Вне рыночной экономики в Советском Союзе выросло уже три поколения, а в Китае — только одно. Китайцы не утратили навыки самостоятельного ведения хозяйства…

По мере развития экономики появляются новые отрасли, а старые исчезают. В Соединенных Штатах список крупнейших фирм постоянно обновляется. Структура советской промышленности не менялась. План следующего года практически повторял план предыдущего. Система, неповоротливая и расточительная, была ориентирована на увеличение физических объемов производства, а не на эффективность и качество.

«Нам становилось все более ясным, что принятая в стране система планирования не поддерживает нововведения, — вспоминал Гурий Иванович Марчук, в ту пору заместитель председателя Совета министров, затем президент Академии наук. — Предприятия, освоившие какую-либо продукцию, не стремятся к ее модернизации, а пытаются найти все новые возможности к увеличению ее выпуска по старой технологии. Происходило безнадежное отставание от мировых стандартов. Запад начал новый этап постиндустриального развития, а мы не могли даже сформулировать нашу стратегию и тактику».

Треть предприятий были планово-убыточными (!), еще треть — бесприбыльными.

В семидесятые годы по всей стране строили крупные животноводческие комплексы, выросла потребность в кормах, которые в огромных объемах пришлось закупать за границей. Но эффективность животноводства была низкой. Получалось, что стране дешевле было бы покупать мясо, чем зерно… Бюджет страны перестал справляться, когда резко упали поступления из-за обвала нефтяных цен.

В рыночной экономике ценовой механизм обеспечивает согласованность: товары получают те, кто платит рыночную цену. А в советской — цены устанавливались сверху. Чтобы формально получать прибыль, цены безбожно завышали.

Формула советской экономики: получить как можно больше ресурсов и добиться минимального плана, то есть произвести как можно меньше.

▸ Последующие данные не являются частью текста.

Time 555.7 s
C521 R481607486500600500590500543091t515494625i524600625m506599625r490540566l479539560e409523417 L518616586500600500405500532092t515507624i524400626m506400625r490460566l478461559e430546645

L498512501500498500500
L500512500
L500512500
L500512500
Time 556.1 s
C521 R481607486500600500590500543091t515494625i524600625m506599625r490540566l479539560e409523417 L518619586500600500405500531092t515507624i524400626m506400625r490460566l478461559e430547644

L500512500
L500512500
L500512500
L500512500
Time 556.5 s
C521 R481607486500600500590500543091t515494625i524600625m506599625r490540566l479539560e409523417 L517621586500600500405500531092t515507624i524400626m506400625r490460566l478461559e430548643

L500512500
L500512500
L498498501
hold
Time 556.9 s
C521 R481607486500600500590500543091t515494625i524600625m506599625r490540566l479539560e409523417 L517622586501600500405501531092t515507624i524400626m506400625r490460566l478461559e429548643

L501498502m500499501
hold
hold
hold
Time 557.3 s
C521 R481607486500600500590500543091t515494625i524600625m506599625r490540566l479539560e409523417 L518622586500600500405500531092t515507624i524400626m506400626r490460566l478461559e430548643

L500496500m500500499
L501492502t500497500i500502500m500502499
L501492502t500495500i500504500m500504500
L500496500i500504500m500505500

Директора утаивали производственные мощности, завышали заявки на ресурсы, а информацию скрывали.

Советские руководители гордились плановым характером экономики, но планы не отражали реальности. Цифры начальством принимались только высокие, пусть даже дутые. Попытки опуститься на грешную землю и вернуться к реальности сурово наказывались. Как говорил один из основателей Госплана академик Станислав Густавович Струмилин, лучше стоять за высокие планы, чем сидеть за реальные.

«Все сходились в главном, — писал Рыжков, — надо кончать с давно устаревшим жестким, всеохватывающим планированием, администрированием в экономике».

Но искали легкое решение проблемы. Думали: правительство даст директорам предприятий свободу — и экономика заработает сама собой. По этому пути Горбачев с Рыжковым и пошли. Закон «О государственном предприятии», принятый 30 июня 1987 года, освободил предприятия от опеки министерств. В сентябре 1988 года политбюро упразднило отраслевые отделы ЦК КПСС. Рухнули два столпа административного распределения ресурсов. Но альтернативный механизм распределения ресурсов не появился.

В советской системе баланс между спросом и предложением определялся не изменением цены, а указаниями начальства. Когда плановые задания уменьшили, чтобы дать руководителям возможность более эффективно использовать имеющиеся ресурсы, что произошло? Рост производства сократился, а зарплаты поднялись.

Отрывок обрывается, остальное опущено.